Why did you choose to use names instead of ids here? I think IDs would be a little simpler because you wouldn't need to translate in more cases. For example, rename wouldn't need to modify the identifier field ID set because it doesn't change the field IDs. You'd also only need to copy the set of field IDs returned by the current schema in the constructor.

I was looking for a reason why you might have chosen to use names, but I think that it is straightforward to use IDs instead of names in all cases. For example, the check in deleteColumn validates the name passed in directly, which seems easier; but the name has already been looked up in the schema so we have a field and could validate identifierFieldIds.contains(field.fieldId()) instead like the other checks do.

Yes with the set approach the concern that led me to use name is gone, I will change to use ID.
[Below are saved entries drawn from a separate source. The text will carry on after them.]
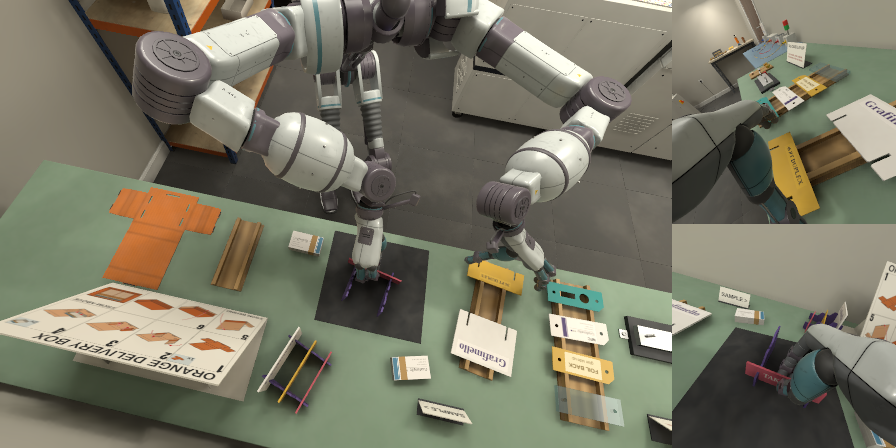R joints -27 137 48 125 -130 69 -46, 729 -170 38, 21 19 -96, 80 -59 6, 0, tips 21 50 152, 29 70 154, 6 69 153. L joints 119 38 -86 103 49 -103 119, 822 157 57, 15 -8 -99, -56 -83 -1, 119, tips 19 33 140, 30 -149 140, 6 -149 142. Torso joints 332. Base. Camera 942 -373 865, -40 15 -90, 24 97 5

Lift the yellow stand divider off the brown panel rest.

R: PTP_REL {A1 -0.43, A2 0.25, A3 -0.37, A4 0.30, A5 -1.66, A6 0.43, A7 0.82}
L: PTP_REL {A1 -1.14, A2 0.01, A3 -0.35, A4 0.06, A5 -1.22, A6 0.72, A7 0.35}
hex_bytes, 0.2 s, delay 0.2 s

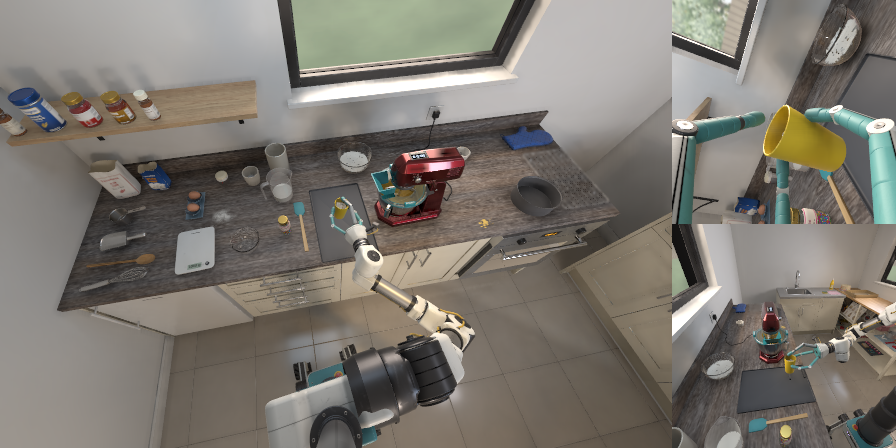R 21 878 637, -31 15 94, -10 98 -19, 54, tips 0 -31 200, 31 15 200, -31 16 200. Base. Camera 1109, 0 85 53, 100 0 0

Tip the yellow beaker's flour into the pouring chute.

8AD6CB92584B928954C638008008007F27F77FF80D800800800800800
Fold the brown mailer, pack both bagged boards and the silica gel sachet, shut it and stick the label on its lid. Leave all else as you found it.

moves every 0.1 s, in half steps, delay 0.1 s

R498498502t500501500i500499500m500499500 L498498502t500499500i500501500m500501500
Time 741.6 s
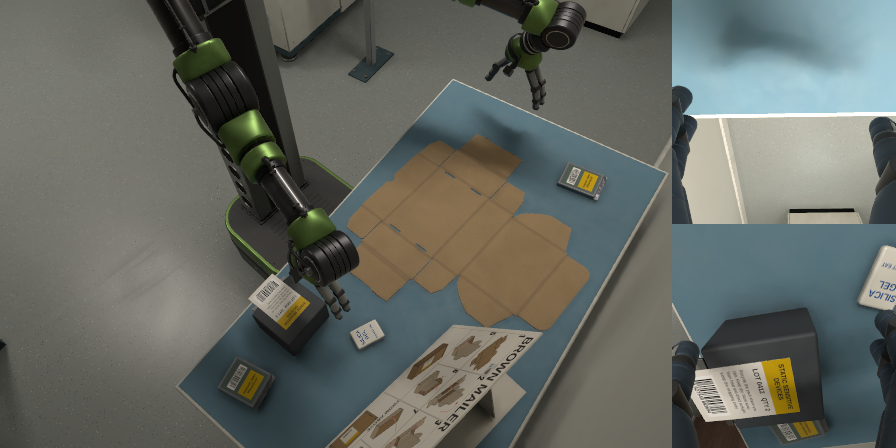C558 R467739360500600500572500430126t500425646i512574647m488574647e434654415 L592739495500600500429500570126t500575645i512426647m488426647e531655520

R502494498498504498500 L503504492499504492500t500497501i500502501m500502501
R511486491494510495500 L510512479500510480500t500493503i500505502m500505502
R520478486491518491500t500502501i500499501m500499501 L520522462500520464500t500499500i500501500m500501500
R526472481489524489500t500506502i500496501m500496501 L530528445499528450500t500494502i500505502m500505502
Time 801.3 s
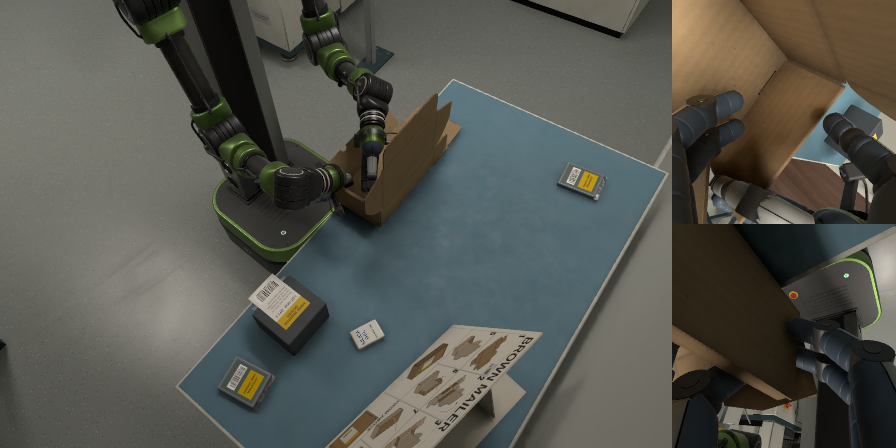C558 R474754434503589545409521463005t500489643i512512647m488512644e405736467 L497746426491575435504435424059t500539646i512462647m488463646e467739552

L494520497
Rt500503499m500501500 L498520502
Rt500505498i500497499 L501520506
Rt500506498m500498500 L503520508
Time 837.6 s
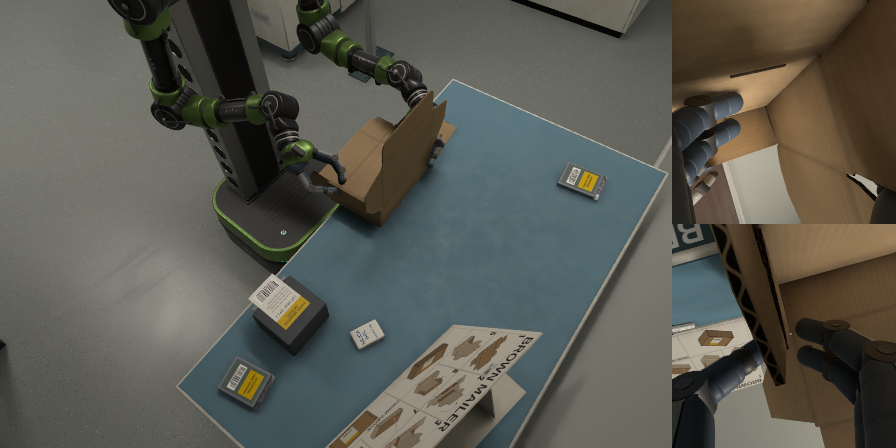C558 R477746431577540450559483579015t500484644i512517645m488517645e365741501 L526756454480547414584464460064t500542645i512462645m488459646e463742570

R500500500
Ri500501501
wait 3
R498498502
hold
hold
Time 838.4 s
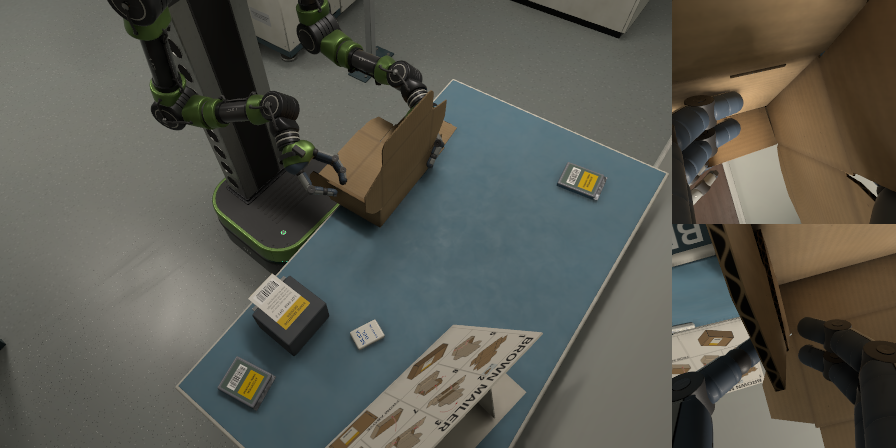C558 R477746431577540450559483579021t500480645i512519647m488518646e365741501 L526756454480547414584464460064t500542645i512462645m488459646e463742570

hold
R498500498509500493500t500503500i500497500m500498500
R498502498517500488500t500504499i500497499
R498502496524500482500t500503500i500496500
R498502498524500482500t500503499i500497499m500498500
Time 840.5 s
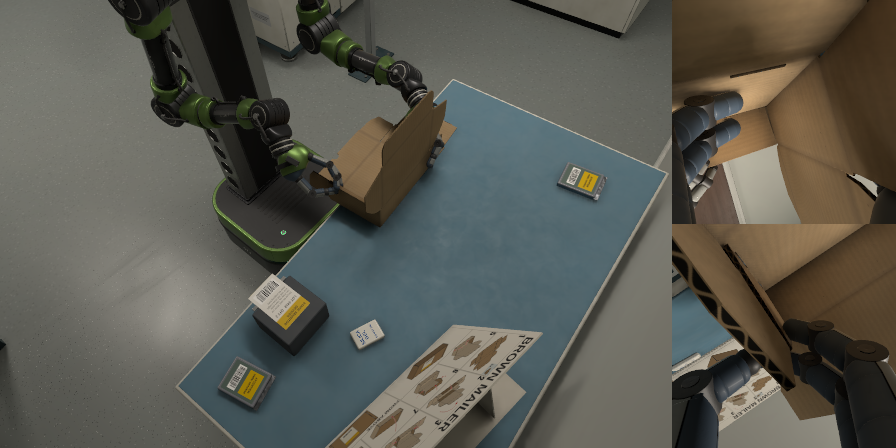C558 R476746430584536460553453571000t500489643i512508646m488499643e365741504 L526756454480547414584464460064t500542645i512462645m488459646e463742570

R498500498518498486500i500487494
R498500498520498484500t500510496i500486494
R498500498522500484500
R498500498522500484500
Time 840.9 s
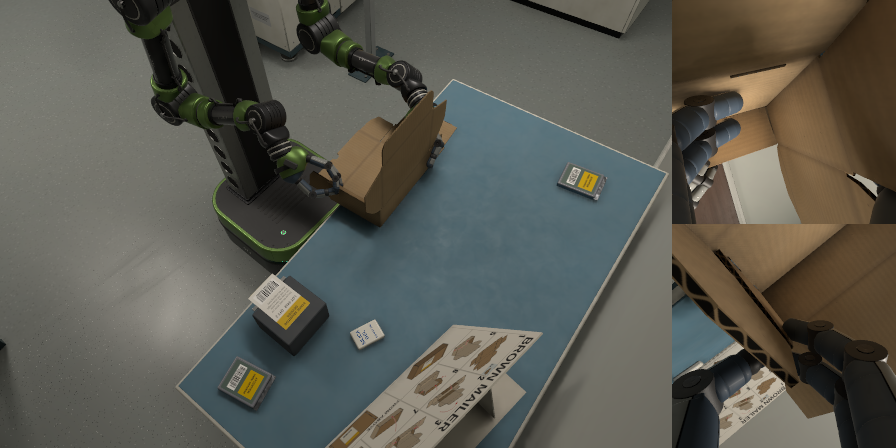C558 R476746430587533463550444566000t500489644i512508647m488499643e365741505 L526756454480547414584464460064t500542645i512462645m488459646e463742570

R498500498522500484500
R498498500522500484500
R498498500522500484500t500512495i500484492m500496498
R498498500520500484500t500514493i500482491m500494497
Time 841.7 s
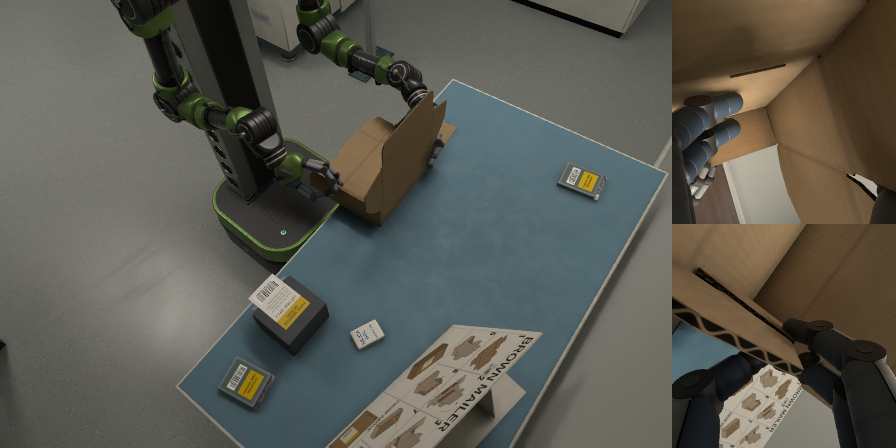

core/src/main/java/org/apache/iceberg/SchemaUpdate.java

core/src/main/java/org/apache/iceberg/util/JsonUtil.java

core/src/test/java/org/apache/iceberg/TestSchemaUpdate.java

core/src/test/java/org/apache/iceberg/TestTableMetadata.java

core/src/test/java/org/apache/iceberg/TestSchemaUpdate.java

rdblue · 2021-04-18T00:19:43Z

Thanks, @jackye1995! I think overall the direction is looking right with identifierFieldIds. I just noted a few things to fix:

Need to add setIdentifierFields
Needs some implementation fixes (track by ID, etc.)
Need to refactor tests into separate cases

jackye1995 · 2021-04-22T00:05:36Z

@rdblue @openinx sorry for the delayed update, I tried multiple different ways to implement this and went back and forth, and in the end the cleanest one I found was to use name to record all the identifier fields set, and at applyChange time, deletion of identifier column is checked before generating the new schema struct to validate deletion of identifier field, other validations are done after the new schema struct is generated.

Ryan talked about using 2 sets, one for existing IDs and one for new names. The issue with that approach was that the validation checks done for the 2 sets are very similar. For existing IDs, I need to check recursively that all the parents of the field up to root are struct, which can be done using idToParent index. For new names, I need to do something very similar, but also merge the IdToParent with the parent information of newly added fields. So in the end the code was very similar to just creating a new schema and recreating the IdToParent index and a bit redundant. Combining those two facts, I think it is much cleaner to just store everything as name and then validate name and resolve back to ID after the new schema struct is generated.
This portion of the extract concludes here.